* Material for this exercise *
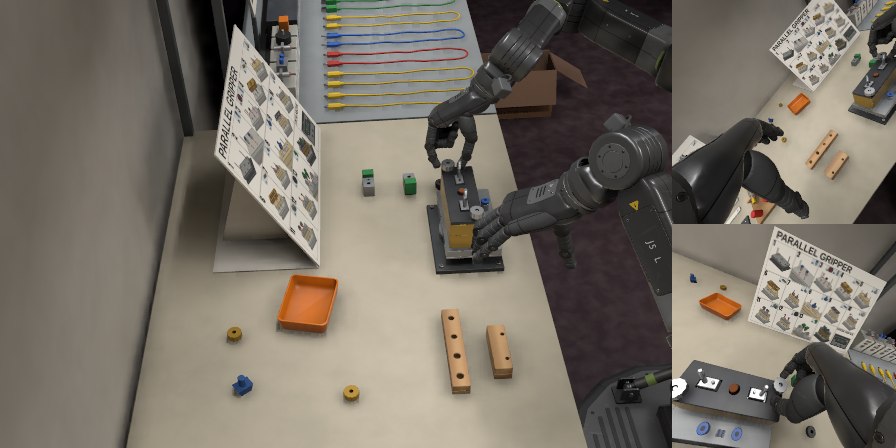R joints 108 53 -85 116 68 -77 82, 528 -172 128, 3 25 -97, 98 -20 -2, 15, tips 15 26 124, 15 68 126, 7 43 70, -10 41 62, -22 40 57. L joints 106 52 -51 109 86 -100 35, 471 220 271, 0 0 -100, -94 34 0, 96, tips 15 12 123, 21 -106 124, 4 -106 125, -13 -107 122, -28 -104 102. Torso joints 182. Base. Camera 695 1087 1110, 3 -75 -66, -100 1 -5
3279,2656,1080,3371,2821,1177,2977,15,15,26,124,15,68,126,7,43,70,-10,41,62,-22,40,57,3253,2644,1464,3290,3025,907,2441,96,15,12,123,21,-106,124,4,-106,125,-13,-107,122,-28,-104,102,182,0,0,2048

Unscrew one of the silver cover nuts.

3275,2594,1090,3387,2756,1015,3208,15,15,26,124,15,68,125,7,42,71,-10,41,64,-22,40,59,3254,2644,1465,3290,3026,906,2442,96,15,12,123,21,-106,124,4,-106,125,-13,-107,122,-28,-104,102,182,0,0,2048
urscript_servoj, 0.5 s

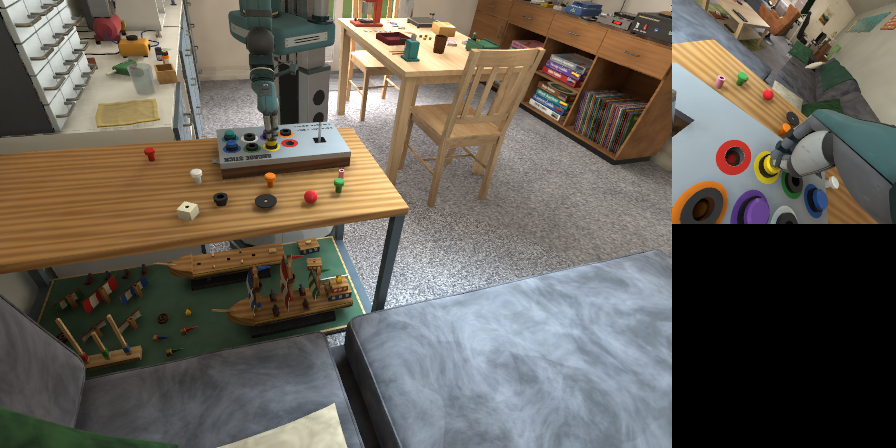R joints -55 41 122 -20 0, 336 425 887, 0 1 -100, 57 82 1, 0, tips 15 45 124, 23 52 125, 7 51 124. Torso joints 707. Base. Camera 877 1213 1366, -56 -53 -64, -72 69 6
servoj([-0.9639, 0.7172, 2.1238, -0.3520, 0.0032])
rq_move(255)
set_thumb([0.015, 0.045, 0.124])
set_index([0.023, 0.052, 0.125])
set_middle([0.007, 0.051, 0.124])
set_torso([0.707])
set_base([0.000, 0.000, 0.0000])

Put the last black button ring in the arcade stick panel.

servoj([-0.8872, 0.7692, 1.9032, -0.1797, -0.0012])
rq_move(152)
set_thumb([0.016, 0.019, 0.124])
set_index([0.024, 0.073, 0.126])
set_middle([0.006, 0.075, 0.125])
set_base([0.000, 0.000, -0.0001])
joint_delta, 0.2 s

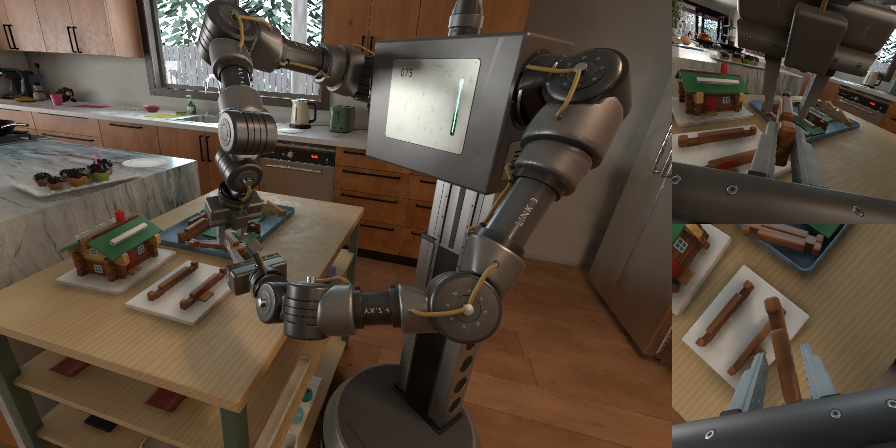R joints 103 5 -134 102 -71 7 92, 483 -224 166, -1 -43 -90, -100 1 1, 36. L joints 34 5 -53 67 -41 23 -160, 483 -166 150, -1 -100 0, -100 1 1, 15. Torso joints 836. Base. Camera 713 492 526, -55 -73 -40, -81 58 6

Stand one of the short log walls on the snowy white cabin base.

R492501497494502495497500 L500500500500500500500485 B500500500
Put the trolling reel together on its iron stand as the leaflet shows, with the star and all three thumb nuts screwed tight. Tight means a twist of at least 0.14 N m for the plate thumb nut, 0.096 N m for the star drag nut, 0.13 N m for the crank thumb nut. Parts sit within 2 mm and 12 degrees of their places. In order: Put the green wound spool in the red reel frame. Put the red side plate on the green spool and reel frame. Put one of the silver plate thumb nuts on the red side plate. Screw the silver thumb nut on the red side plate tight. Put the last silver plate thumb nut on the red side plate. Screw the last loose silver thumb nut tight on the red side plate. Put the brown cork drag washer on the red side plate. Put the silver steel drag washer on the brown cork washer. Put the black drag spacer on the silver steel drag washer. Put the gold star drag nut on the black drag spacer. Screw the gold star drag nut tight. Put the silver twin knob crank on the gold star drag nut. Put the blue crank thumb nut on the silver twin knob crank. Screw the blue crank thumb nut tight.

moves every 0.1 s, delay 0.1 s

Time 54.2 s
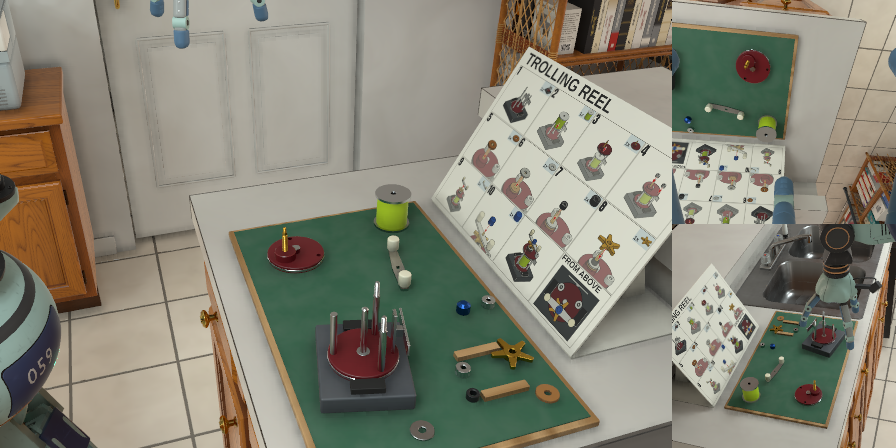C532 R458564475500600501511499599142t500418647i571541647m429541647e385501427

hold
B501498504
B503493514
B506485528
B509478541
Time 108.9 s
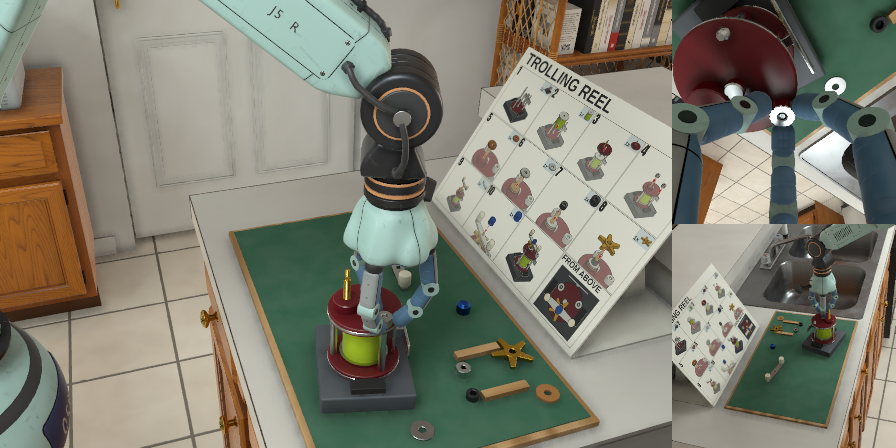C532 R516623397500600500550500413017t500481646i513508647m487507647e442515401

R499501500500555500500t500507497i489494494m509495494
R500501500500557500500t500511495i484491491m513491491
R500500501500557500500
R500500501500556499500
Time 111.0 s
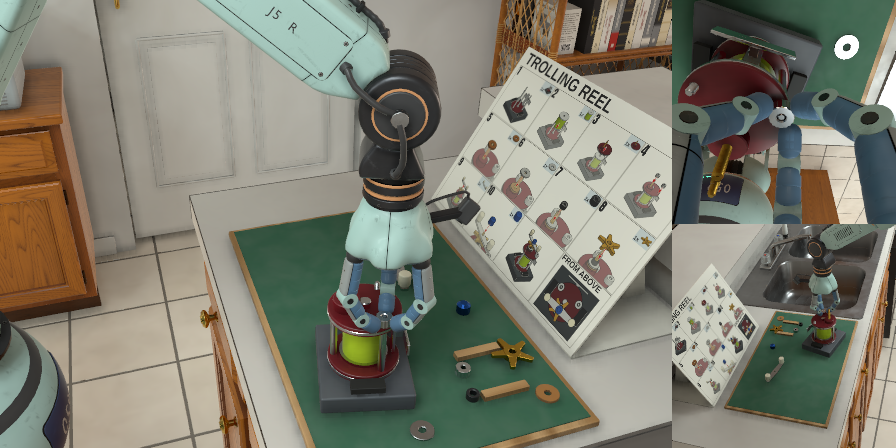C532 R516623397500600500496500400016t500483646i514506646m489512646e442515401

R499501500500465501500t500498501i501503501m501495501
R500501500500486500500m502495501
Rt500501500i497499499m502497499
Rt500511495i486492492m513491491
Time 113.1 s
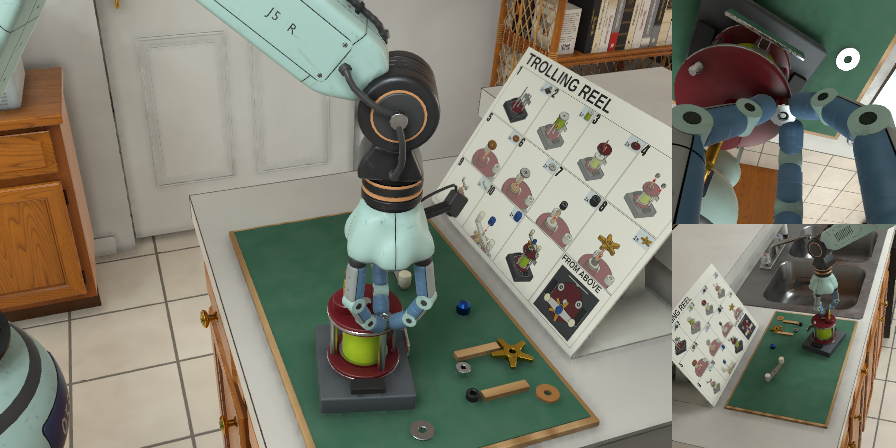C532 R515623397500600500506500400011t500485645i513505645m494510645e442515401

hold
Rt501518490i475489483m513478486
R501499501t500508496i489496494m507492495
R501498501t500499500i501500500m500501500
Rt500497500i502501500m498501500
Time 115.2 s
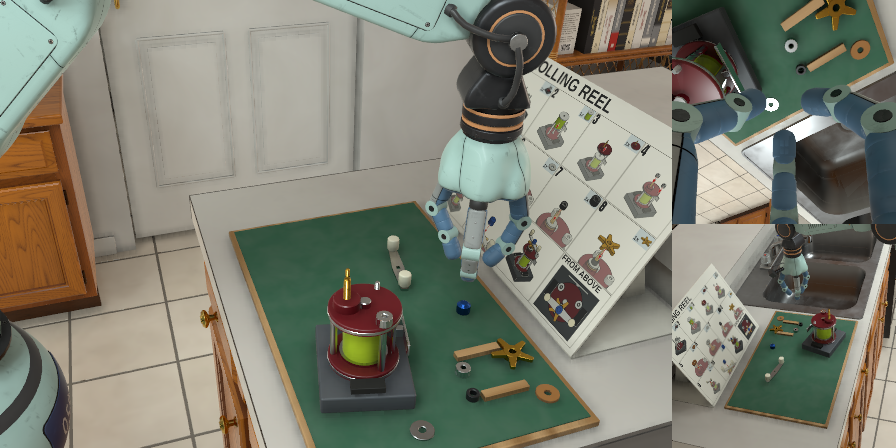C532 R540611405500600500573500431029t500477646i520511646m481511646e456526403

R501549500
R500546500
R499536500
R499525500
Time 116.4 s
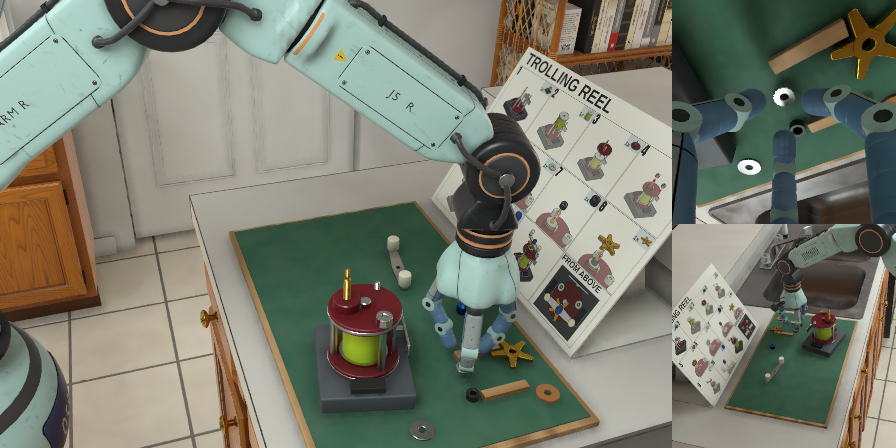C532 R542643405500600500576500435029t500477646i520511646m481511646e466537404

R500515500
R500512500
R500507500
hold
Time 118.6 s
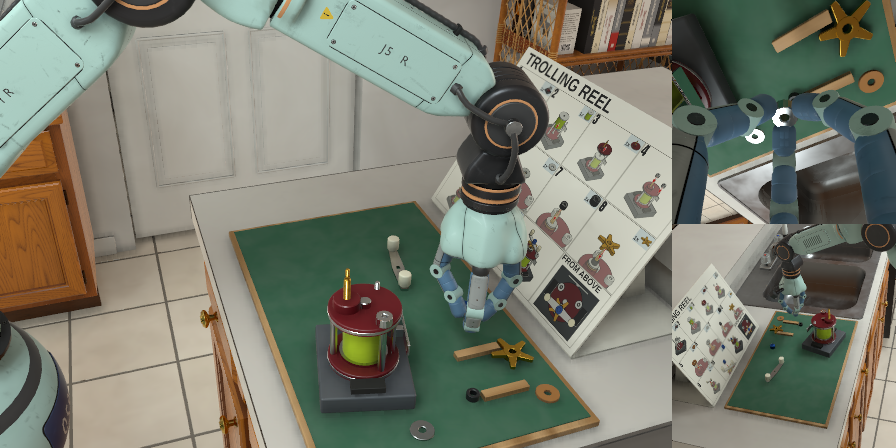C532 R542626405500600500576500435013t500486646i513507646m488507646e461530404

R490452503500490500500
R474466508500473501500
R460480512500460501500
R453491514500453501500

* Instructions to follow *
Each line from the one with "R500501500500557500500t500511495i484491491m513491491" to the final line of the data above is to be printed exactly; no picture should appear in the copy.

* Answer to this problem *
R500501500500557500500t500511495i484491491m513491491
R500500501500557500500
R500500501500556499500
Time 111.0 s
C532 R516623397500600500496500400016t500483646i514506646m489512646e442515401

R499501500500465501500t500498501i501503501m501495501
R500501500500486500500m502495501
Rt500501500i497499499m502497499
Rt500511495i486492492m513491491
Time 113.1 s
C532 R515623397500600500506500400011t500485645i513505645m494510645e442515401

hold
Rt501518490i475489483m513478486
R501499501t500508496i489496494m507492495
R501498501t500499500i501500500m500501500
Rt500497500i502501500m498501500
Time 115.2 s
C532 R540611405500600500573500431029t500477646i520511646m481511646e456526403

R501549500
R500546500
R499536500
R499525500
Time 116.4 s
C532 R542643405500600500576500435029t500477646i520511646m481511646e466537404

R500515500
R500512500
R500507500
hold
Time 118.6 s
C532 R542626405500600500576500435013t500486646i513507646m488507646e461530404

R490452503500490500500
R474466508500473501500
R460480512500460501500
R453491514500453501500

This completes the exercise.